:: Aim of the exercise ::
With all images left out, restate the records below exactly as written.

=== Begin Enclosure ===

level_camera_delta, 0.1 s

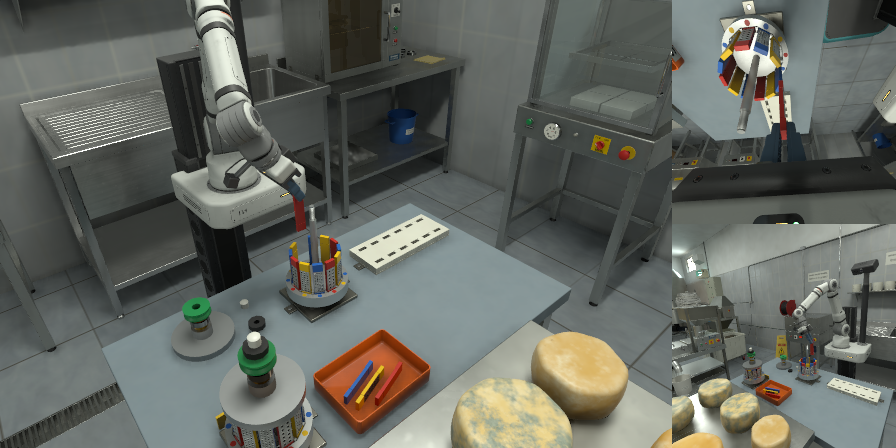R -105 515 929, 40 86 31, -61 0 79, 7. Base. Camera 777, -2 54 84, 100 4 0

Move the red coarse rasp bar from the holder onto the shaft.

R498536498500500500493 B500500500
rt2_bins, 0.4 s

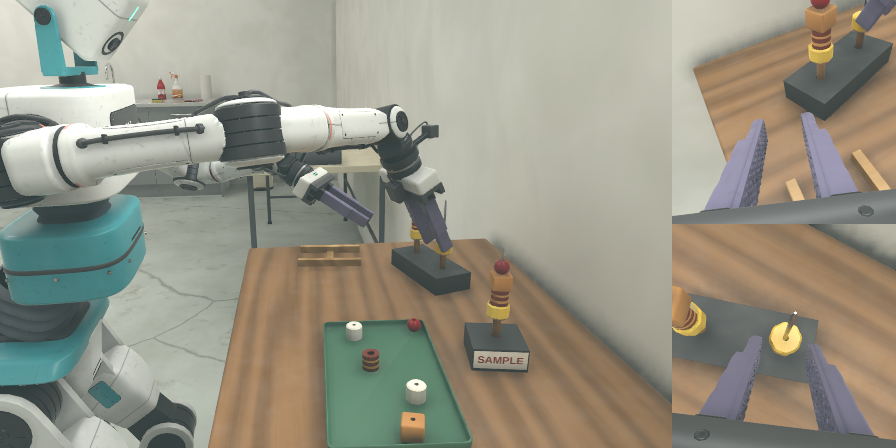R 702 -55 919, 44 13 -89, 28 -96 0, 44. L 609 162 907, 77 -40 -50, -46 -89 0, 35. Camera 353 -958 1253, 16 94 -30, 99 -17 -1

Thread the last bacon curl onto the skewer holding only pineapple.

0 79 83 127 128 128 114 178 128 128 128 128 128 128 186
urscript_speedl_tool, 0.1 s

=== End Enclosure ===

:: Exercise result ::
level_camera_delta, 0.1 s

R -105 515 929, 40 86 31, -61 0 79, 7. Base. Camera 777, -2 54 84, 100 4 0

Move the red coarse rasp bar from the holder onto the shaft.

R498536498500500500493 B500500500
rt2_bins, 0.4 s

R 702 -55 919, 44 13 -89, 28 -96 0, 44. L 609 162 907, 77 -40 -50, -46 -89 0, 35. Camera 353 -958 1253, 16 94 -30, 99 -17 -1

Thread the last bacon curl onto the skewer holding only pineapple.

0 79 83 127 128 128 114 178 128 128 128 128 128 128 186
urscript_speedl_tool, 0.1 s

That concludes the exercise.